Analyze the daily report generated by House keeping module and fix the issues
Go thru ALL new/edited records and approve them

Criteria for a good Webhost

Here are some points to consider while looking for a webhost.

Web space
- File space to hold html, script, class files
- Database space
- Runtime memory
Are these size specification flexible?
Number of ip addr (port) provided
Number of schemas (users?) allowed in the database
Backup, recovery procedure
Software version
- Jdk, jsp
- Web server
- Database
- Other api
Bandwidth, scalability
Statistical analyses of nature and behavior of users

Development environment

The development environment I have in my local machine is as follows :

java 1.3
Tomcat 4.0
- JSP 1.2
- Servlet 2.3
Oracle 8 - Trying for a recent version (>= Oracle 8i)
Ant 1.5.1 - a java based build tool from Apache
JCreater - a java IDE from Xinox
CoffeeCup - a html editor
Winston Veerender, a friend, suggested Eclipse from www.eclipse.org as a java IDE; Will try that if it is more suitable than JCreater for this application.

Cost estimation

Article	Amount (in Rs)	Description
Investment
Books	2000	Got the books Professional JSP Beginning XML Oracle Bible Planning to buy couple of books of this nature (bpbpub.com) 81 87105 86 0 Creating Commercial webpages 81 7635 046 X Dynamic Html unleashed 81 7656 271 8 XHTML 81 7656 306 4 Advanced Html with DHtml 81 7656 274 2 Commercial Application
Printing	1000	Letter pad Visiting card ...
Hard disk	????	Not sure if a hard disk is needed in the local machine. If needed, it may cost around 5k for 40GB
Misc	2000
Running cost (per month)
Article	Amount (in Rs)	Description
Domain name	250
Web space	1500
Internet/Power	1500
Domain name promotion	2500	Cable TV advt Stickers in cafes Notice in newspapers Expecting this cost will be cut in 3 to 6 months.
Salary	????	Expecting people from different fields like : Marketing, sales Data collection Web admin

Issues

Hashing

Ideally, Person class should be a entity bean mapping to one record of the PersonTable. I am thinking about a lazy way to code Person class.
Instead of having all the field names as an attribute(in a separate variable), we can have one hashtable which will hold all the name, value pairs.

Advantage:

Ease of coding and maintenance
Saves lots of space, because expecting most of the fields to be null. These null fields will not be in the hash.
Modifying the table will affect only the xsl file (or any presentation layer)

Disadvantage:

Accessing the attributes of the Person class will be 2 or 3 times slower than directly accessing a variable.
Space for the field name stored along with actual value should be considered

A question concerning the field names in the hashtable. Let us say that there are 100 Person objects in the jvm at a particular time. Each object has a hashtable which has almost same set of field names (we can expect all of the objects having many common fields). Take the scenario: there are 15 fields in each hash, out of which 10 are common to all the 100 hashtables. Will the jvm hold 15 * 100 strings (field names) in the memory or will it hold say 15 to 100 strings in the memory and use some indexing mechanism in the hashtable ...

Finding the relationship

A person record has three basic relationships : father, mother and a list of spouse.
We can view the table as a graph structure, each person as a node in the graph.
Our aim is to traverse through the graph (breadth first search) and find a path between two nodes.

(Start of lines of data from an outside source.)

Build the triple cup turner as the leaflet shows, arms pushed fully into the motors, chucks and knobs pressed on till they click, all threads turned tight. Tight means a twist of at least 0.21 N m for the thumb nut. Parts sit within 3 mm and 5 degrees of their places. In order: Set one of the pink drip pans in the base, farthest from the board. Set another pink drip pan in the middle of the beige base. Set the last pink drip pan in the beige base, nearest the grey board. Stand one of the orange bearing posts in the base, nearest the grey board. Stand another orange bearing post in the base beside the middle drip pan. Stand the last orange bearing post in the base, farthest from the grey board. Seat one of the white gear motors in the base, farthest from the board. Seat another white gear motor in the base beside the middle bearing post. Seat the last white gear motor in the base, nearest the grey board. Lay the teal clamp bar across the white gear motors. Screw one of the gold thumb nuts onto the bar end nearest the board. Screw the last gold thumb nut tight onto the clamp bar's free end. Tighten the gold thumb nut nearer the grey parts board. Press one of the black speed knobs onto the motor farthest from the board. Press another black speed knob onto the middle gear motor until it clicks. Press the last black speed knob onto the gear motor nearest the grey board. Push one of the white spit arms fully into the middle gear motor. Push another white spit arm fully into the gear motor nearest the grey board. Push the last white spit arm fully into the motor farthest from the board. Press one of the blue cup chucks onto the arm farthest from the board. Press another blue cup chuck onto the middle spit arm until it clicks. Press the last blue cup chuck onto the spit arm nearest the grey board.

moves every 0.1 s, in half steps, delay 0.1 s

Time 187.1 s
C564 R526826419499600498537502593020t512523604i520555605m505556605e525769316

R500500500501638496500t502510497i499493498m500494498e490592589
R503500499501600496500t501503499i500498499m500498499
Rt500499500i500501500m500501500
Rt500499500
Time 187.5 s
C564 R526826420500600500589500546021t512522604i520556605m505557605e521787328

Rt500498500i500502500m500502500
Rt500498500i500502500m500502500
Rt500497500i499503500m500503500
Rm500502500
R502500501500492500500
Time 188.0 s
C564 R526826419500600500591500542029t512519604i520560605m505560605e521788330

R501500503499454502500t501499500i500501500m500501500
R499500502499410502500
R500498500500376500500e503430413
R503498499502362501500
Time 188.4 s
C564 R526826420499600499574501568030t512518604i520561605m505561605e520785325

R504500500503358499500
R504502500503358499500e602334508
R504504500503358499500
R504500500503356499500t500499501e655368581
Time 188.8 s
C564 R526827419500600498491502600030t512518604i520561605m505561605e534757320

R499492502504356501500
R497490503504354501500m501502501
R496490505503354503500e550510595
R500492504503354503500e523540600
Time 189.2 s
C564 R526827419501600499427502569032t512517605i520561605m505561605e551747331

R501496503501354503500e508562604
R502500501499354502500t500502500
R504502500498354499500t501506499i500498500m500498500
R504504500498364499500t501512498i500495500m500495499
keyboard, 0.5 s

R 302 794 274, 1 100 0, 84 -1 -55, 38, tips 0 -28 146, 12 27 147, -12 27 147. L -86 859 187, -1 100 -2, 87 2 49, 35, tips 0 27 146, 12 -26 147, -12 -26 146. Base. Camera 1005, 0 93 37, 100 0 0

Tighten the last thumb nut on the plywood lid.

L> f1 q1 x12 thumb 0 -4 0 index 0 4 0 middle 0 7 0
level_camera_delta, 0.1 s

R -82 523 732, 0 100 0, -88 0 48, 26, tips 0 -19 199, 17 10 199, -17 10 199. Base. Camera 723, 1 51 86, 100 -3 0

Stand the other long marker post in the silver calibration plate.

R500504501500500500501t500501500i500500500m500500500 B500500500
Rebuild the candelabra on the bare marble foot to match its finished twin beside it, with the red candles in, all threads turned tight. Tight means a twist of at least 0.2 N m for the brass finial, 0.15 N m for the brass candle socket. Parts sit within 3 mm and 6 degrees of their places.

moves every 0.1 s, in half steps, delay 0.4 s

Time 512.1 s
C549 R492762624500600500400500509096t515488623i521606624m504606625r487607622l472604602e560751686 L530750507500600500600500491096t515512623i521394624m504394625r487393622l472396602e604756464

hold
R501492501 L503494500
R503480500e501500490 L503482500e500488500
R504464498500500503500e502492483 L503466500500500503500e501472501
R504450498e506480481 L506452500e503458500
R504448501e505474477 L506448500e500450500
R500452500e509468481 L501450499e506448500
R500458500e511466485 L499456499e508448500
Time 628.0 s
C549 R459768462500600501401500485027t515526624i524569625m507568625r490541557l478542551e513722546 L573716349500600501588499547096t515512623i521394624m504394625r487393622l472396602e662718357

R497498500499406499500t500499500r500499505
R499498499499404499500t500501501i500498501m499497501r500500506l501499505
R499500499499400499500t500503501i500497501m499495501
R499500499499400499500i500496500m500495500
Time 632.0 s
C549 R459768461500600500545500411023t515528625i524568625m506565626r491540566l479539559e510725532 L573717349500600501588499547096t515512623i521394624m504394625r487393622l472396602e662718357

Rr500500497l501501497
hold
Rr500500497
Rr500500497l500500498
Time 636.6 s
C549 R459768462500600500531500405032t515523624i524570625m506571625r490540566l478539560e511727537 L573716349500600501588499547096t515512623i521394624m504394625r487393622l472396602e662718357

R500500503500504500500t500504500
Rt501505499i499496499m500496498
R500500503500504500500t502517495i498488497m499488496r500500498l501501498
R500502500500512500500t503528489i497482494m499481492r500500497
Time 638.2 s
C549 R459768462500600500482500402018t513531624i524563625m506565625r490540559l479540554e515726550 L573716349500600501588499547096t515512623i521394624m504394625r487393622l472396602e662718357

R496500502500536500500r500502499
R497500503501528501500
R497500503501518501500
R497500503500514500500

Instead of viewing as a single graph, it will be easy to picturize them as a collection of well connected graphs. Nodes in a graph has a field to mention which group they belong. This field will help us to take a quick guess on the feasibility of finding a path. However, we take this info just as a suggestion; irrespective of the field suggesting positive or negative about the path, we explore the graph to find the path.

Is this field essential? Apart from space for such field in each record, we have to code for maintaining the definition. ie, when a new node enters the system, we have to check if different groups can be clubbed together through this new node. Also, deletion of a node should be considered for splitting groups.

A temp table can be used to do the search. The nodes visited is placed in the temp table. Traversing the graph takes place parallely from both the direction, ie, from person 1 and person 2.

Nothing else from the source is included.